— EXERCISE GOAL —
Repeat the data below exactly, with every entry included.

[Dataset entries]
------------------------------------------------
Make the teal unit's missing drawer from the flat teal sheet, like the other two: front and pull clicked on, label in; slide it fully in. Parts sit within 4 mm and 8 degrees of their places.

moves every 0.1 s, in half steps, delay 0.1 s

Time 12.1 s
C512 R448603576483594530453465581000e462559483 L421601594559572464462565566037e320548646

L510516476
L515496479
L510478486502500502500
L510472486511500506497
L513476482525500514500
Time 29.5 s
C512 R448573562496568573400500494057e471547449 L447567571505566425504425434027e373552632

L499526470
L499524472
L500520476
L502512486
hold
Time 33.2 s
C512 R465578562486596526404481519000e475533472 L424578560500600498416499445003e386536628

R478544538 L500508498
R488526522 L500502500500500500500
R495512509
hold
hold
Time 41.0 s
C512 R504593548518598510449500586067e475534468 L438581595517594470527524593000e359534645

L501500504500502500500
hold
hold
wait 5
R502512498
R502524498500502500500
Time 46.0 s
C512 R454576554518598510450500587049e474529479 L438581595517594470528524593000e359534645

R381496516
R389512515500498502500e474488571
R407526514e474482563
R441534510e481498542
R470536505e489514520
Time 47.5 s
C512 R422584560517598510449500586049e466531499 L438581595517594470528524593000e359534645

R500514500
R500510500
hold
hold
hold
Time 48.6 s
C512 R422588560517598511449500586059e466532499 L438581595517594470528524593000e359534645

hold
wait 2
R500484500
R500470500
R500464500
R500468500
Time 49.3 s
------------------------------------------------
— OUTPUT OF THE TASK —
Make the teal unit's missing drawer from the flat teal sheet, like the other two: front and pull clicked on, label in; slide it fully in. Parts sit within 4 mm and 8 degrees of their places.

moves every 0.1 s, in half steps, delay 0.1 s

Time 12.1 s
C512 R448603576483594530453465581000e462559483 L421601594559572464462565566037e320548646

L510516476
L515496479
L510478486502500502500
L510472486511500506497
L513476482525500514500
Time 29.5 s
C512 R448573562496568573400500494057e471547449 L447567571505566425504425434027e373552632

L499526470
L499524472
L500520476
L502512486
hold
Time 33.2 s
C512 R465578562486596526404481519000e475533472 L424578560500600498416499445003e386536628

R478544538 L500508498
R488526522 L500502500500500500500
R495512509
hold
hold
Time 41.0 s
C512 R504593548518598510449500586067e475534468 L438581595517594470527524593000e359534645

L501500504500502500500
hold
hold
wait 5
R502512498
R502524498500502500500
Time 46.0 s
C512 R454576554518598510450500587049e474529479 L438581595517594470528524593000e359534645

R381496516
R389512515500498502500e474488571
R407526514e474482563
R441534510e481498542
R470536505e489514520
Time 47.5 s
C512 R422584560517598510449500586049e466531499 L438581595517594470528524593000e359534645

R500514500
R500510500
hold
hold
hold
Time 48.6 s
C512 R422588560517598511449500586059e466532499 L438581595517594470528524593000e359534645

hold
wait 2
R500484500
R500470500
R500464500
R500468500
Time 49.3 s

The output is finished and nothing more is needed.